Time to put the flag down on the shaky isle of mental health. Sounds like a nightmare land from a Lemony Snickett book. About a month ago now, I was en route to London to have Christmas dinner with my friends, when I started having a panic attack whilst crossing Tower Bridge. For anyone unfamiliar with what panic attacks are: these are severe bouts of intense, sudden fear. It could be a fear that you are about to die, faint, lose your mind or about something generally catastrophic. Panic attacks are psycho-somatic, so terrified thoughts are often accompanied by strong physical symptoms. These two feed off each other: the more intense your physical symptoms, the more you panic about them, which leads to your symptoms getting worse in-turn. By the time I had arrived at the pub, I had completely dissociated from the world around me. My friends were talking to me, and I could hear them, but I felt detached from reality. Sitting down in the pub, I think I had so much adrenaline coursing through me that I could have filled a few pint glasses. That adrenaline causes so many problems, not least of which are intense rushes across your chest that makes you feel like you’re about to die. Flash forward about 15 minutes and I’m sat on a street corner, my (obviously very concerned) dad on the phone to me, my friends around me- holding my hands and offering reassurance that I wasn’t dying. I had pins and needles in my extremities, my breathing was deep and laboured, and wave after wave of crushing fear just kept pummelling me. Eventually, I found myself in the back of an ambulance. Check-ups confirmed I was okay, but letting go of that trauma is so very difficult.
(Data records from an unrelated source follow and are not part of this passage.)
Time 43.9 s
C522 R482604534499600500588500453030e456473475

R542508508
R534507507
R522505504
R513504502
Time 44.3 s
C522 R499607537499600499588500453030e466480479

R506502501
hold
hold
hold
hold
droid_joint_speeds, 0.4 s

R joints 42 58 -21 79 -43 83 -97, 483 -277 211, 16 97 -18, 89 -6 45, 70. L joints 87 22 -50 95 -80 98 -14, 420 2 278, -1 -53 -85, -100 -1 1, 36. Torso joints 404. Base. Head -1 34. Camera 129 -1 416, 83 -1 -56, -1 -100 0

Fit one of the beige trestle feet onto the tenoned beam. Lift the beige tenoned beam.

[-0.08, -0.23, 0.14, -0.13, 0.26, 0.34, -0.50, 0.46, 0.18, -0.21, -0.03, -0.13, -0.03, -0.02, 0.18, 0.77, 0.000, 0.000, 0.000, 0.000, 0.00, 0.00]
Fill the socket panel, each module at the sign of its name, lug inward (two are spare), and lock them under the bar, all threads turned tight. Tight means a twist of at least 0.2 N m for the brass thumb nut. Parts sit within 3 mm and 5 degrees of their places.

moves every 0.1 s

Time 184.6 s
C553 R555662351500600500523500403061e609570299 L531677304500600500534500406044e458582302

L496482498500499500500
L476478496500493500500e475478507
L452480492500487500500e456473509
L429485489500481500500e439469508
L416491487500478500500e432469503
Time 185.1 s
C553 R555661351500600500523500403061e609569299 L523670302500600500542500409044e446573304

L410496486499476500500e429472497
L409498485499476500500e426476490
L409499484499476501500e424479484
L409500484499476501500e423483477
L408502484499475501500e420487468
I’ve had a short break in writing since the end of this last paragraph. Fortunately, I’m coming out of a bad spell with the panic. It was really rough for a few weeks. Random panic attacks came up at literally any time! I was even teaching and felt one rising up in me. God knows how I got through that.
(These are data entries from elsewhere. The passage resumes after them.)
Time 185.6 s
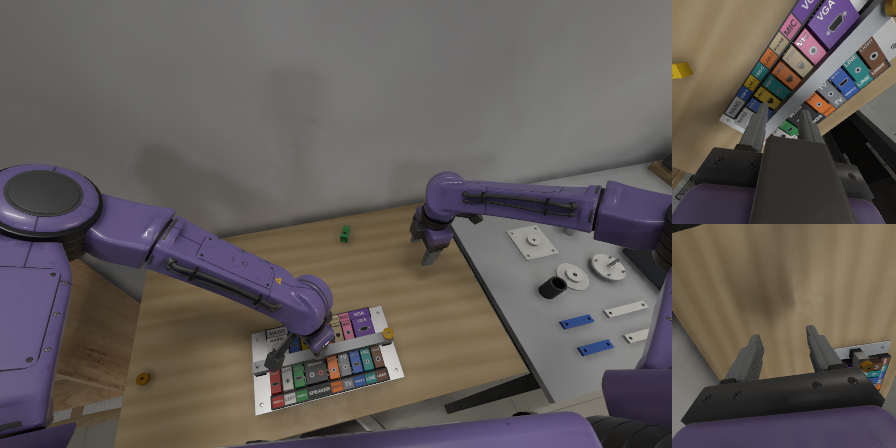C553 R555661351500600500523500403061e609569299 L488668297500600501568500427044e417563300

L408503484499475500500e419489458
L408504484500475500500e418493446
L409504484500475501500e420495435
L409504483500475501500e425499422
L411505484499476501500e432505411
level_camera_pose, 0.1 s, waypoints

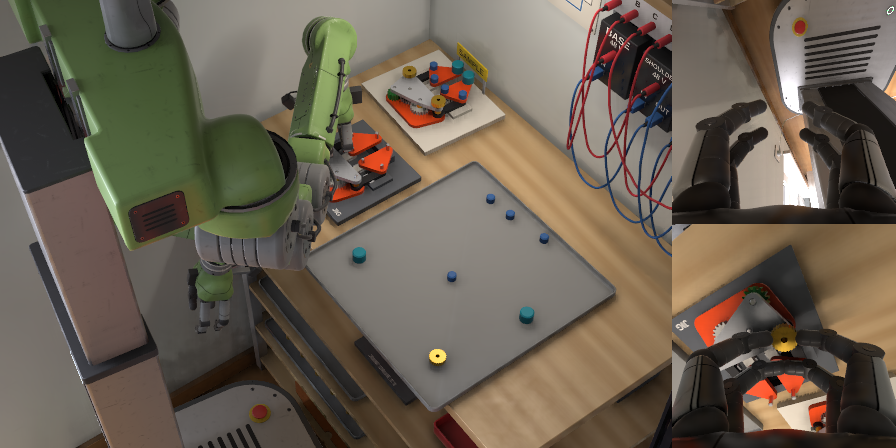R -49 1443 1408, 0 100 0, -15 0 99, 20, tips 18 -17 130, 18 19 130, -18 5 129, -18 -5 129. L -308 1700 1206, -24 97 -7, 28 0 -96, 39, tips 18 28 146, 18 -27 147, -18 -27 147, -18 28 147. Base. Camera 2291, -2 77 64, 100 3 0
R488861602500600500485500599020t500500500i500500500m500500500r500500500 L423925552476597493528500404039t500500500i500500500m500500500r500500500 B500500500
So, this is where I’m at right now. I lost the person I loved because of my own immature actions and thought processes and went seemingly back to square one with my panic disorder. Oh, I had covid again as well; exactly a year since the first time, actually. You might say I’m at a very low point and I’d agree. I’m finding my way without her whilst rebuilding my mental health from the ground up. It’s not easy-going, but something I’ve learned recently is to focus on one thing at a time. In the end, those small wins mount up. I just know one thing: I want to be better.